Henceforth, a random variable X that follows the distribution in (3) is symbolized by $X~PH\left(\theta ,\alpha ,\beta \right)$. The power Hamza distribution reduces to the Hamza distribution when $\beta =1$.

Proposition 2. For $x>0$, $\theta >0$, $\alpha >0$ and $\beta >0$, the cdf of $X~PH\left(\theta ,\alpha ,\beta \right)$ is given by

$F_{PH}\left(x\right)=1-\left[1+\frac{\theta x^{\beta }\left({\theta }^5{x}^{5\beta }+6{\theta }^4{x}^{4\beta }+30{\theta }^3{x}^{3\beta }+120{\theta }^2{x}^{2\beta }+360\theta x^{\beta }+720\right)}{\left(\alpha {\theta }^5+120\right)}\right]{\text{e}}^{-\theta x^{\beta }}$ (7)
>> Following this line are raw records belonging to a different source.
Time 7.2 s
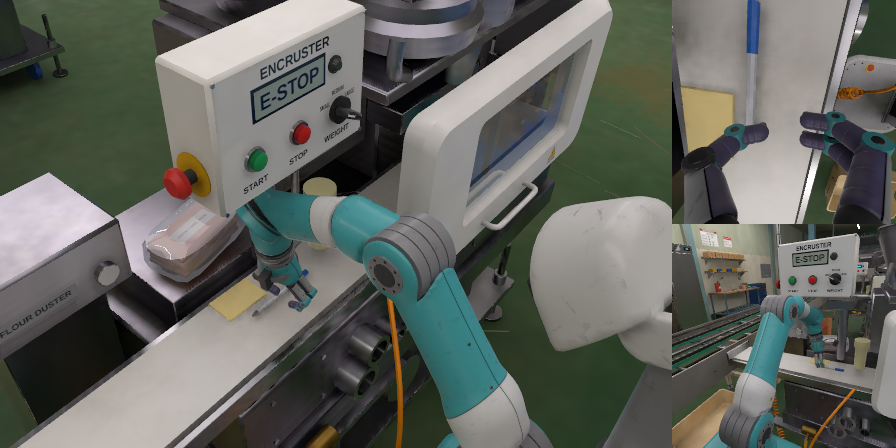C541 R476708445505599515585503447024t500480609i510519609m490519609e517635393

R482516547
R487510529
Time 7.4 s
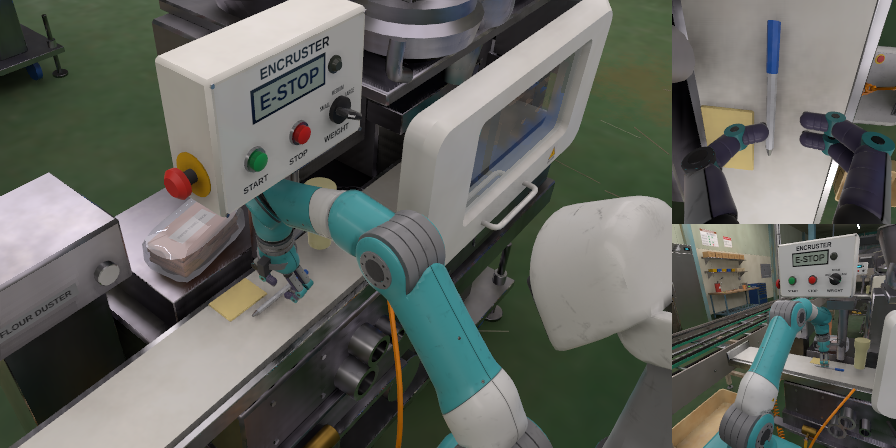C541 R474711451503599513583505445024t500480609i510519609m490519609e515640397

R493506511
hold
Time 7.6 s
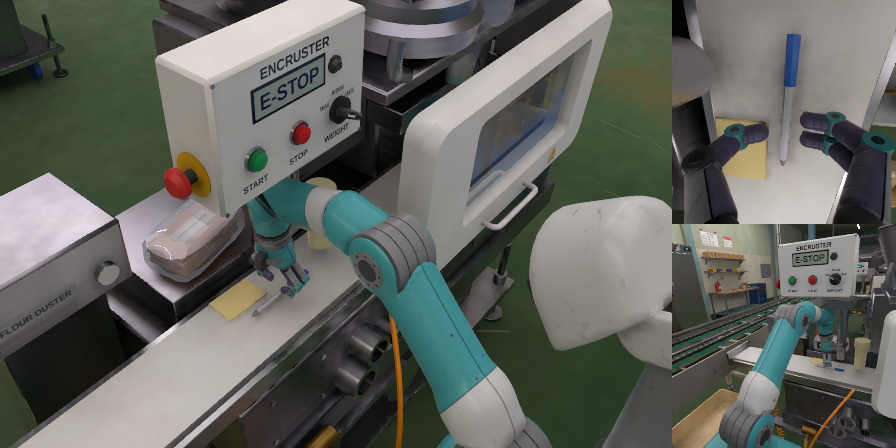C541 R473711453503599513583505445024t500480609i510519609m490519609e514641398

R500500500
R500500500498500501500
Proof. [15] defines the cdf of a continuous random variable X as

$F\left(x\right)=P\left(X\le x\right)={\displaystyle \underset{0}{\overset{x}{\int }}f\left(u\right)\text{d}u}$ (8)

Substituting (3) into (8) leads to

$F_{PH}\left(x\right)=\frac{\beta {\theta }^6}{\alpha {\theta }^5+120}{\displaystyle \underset{0}{\overset{x}{\int }}\left(\alpha +\frac{\theta }{6}{u}^{6\beta }\right)u^{\beta -1}{\text{e}}^{-\theta u^{\beta }}\text{d}u}$ (9)

Letting $x=u^{1/\beta }$, $u=x^{\beta }$, $\text{d}u/\text{d}x=\beta x^{\beta -1}$, the integral (9) becomes

$F_{PH}\left(x\right)=\frac{\beta {\theta }^6}{\alpha {\theta }^5+120}\left[\frac{\alpha }{\theta }{\displaystyle \underset{0}{\overset{\theta x^{\beta }}{\int }}{\text{e}}^{-x}\text{d}x}+\frac{1}{6{\theta }^6}{\displaystyle \underset{0}{\overset{\theta x^{\beta }}{\int }}{x}^6{\text{e}}^{-x}\text{d}x}\right]$ (10)

Applying direct integration to the first part of the square bracket in (10) and integration by parts to the second part the square bracket in (10) gives

${\displaystyle \underset{0}{\overset{\theta x^{\beta }}{\int }}{\text{e}}^{-x}\text{d}x}=1-{\text{e}}^{-\theta x^{\beta }}$ (11)

and

$\begin{array}{l}{\displaystyle \underset{0}{\overset{\theta x^{\beta }}{\int }}{x}^6{\text{e}}^{-x}\text{d}x}=-{\left(\theta x^{\beta }\right)}^6{\text{e}}^{-\theta x^{\beta }}-6{\left(\theta x^{\beta }\right)}^5{\text{e}}^{-\theta x^{\beta }}-30{\left(\theta x^{\beta }\right)}^4{\text{e}}^{-\theta x^{\beta }}\\ -120{\left(\theta x^{\beta }\right)}^3{\text{e}}^{-\theta x^{\beta }}-360{\left(\theta x^{\beta }\right)}^2{\text{e}}^{-\theta x^{\beta }}-720\theta x^{\beta }{\text{e}}^{-\theta x^{\beta }}+720\end{array}$ (12)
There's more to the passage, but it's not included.